Заметим: говоря об отмирании государства, В.И. Ленин нигде ни словом не обмолвился об отмирании права. Даже в высшей фазе коммунизма при отсутствии государства он всё же предполагает необходимость соблюдения «основных правил всякого человеческого общежития», которое станет привычкой. То есть, право не исчезает, исчезает государственно-принудительный способ его осуществления, но остается естественный для права привычный добровольный способ осуществления правомерного поведения, без которого никакое право не просуществовало бы и нескольких дней. А еще остается «неизбежность отдельных эксцессов» и связанная с этим необходимость их подавления. И даже если это подавление осуществляет сам вооруженный народ с такой же простотой и легкостью, с которой «любая толпа цивилизованных людей в современном обществе разнимает дерущихся или не допускает насилия над женщиной», то и в этом случае действия толпы должны быть правомерными, то есть регулироваться правом, как и действия «вооруженного народа» при подавлении отдельных эксцессов. С точки зрения нашего понятия права, сформулированного в первой книге “Диалектики права”, это означает переход в будущем от одного вида права к другому: от юридического права классового общества к гуманистическому праву общества без классов.
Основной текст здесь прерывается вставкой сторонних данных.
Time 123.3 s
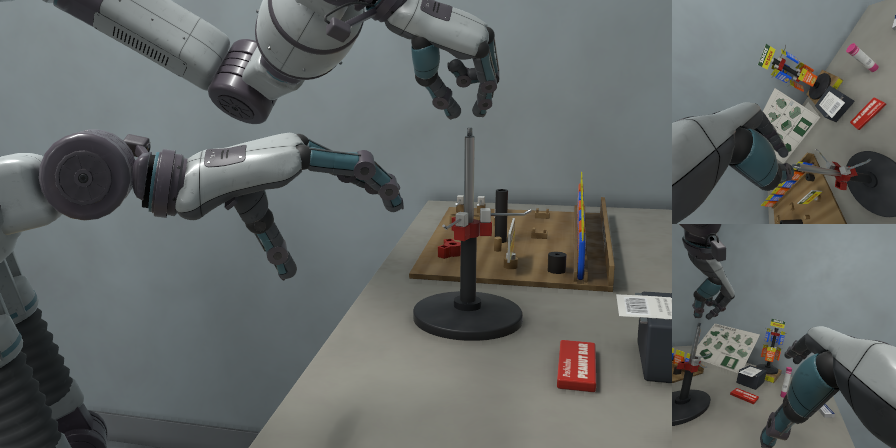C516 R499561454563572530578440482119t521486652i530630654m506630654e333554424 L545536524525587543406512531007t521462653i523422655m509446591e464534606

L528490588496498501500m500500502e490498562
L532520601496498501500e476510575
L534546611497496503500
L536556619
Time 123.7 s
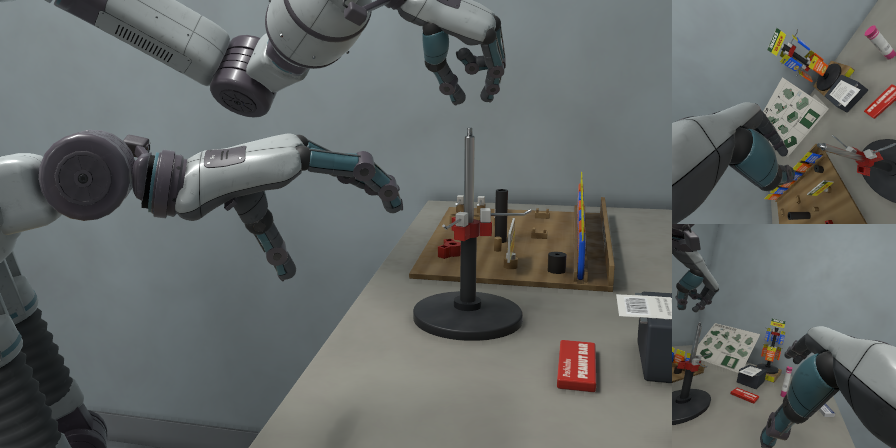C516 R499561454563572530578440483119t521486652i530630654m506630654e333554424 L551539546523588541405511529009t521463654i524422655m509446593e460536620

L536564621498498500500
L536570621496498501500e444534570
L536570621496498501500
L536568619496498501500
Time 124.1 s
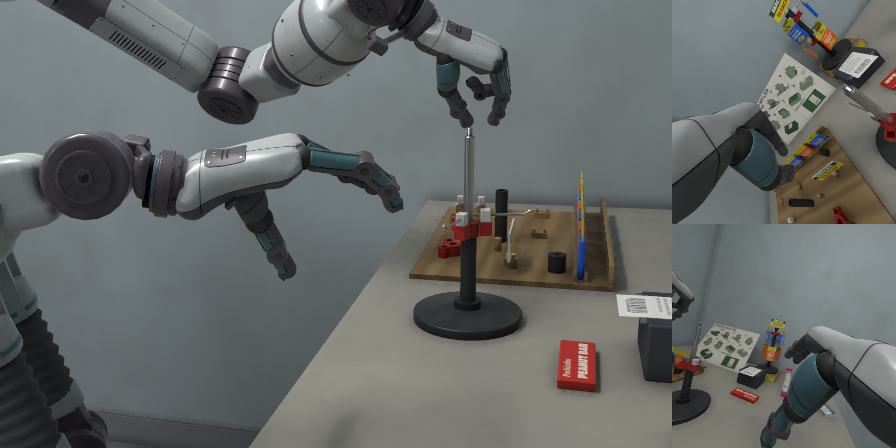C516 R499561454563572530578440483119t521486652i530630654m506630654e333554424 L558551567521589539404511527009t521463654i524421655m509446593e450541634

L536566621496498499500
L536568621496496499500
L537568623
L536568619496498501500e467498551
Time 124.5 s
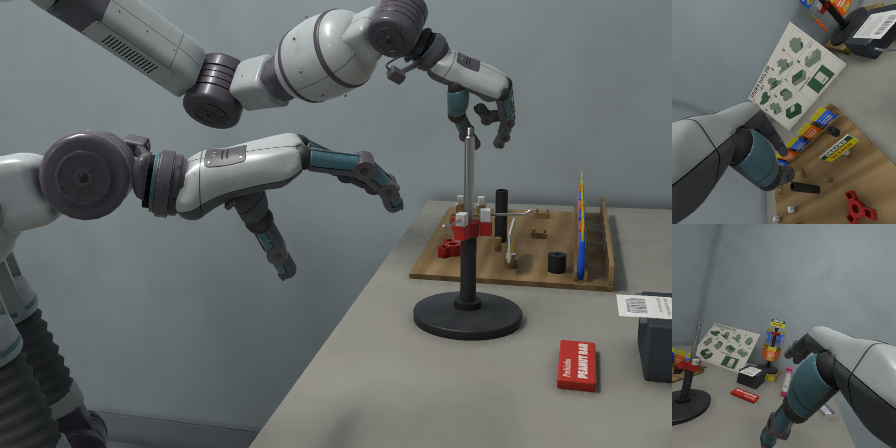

На основе анализа ленинской точки зрения на отношение права к государству следует заключить, что в марксизме право трактуется не как «продукт» государства и классового общества, а как необходимое порождение общественных отношений, связанных с неравенством людей в качестве субъектов этих отношений, как один из тех нормативных способов, каким осуществляется необходимость соблюдать общие правила человеческого общежития [9].
________________________________
1. Манджиев Т.Б. Право как всеобщая форма бытия идеального в обществе // Правоведение. – 1997. – № 3. – с. 35.
2. Там же. – с. 36-37.
3. Там же. – с. 37-38.
4. Ленин В.И. Полн. собр. соч. – Т.33. – с. 98-99.
5. Там же. – с. 94-95.
6. Там же. – с. 97.
7. Там же. – с. 90-91.
8. Там же. – с. 102.
9. Ющик А.И. Диалектика права. Книга вторая. Первобытное право (Очерк теории происхождения права). – К.: Парлам. вид-во, 2021. – с. 283-290.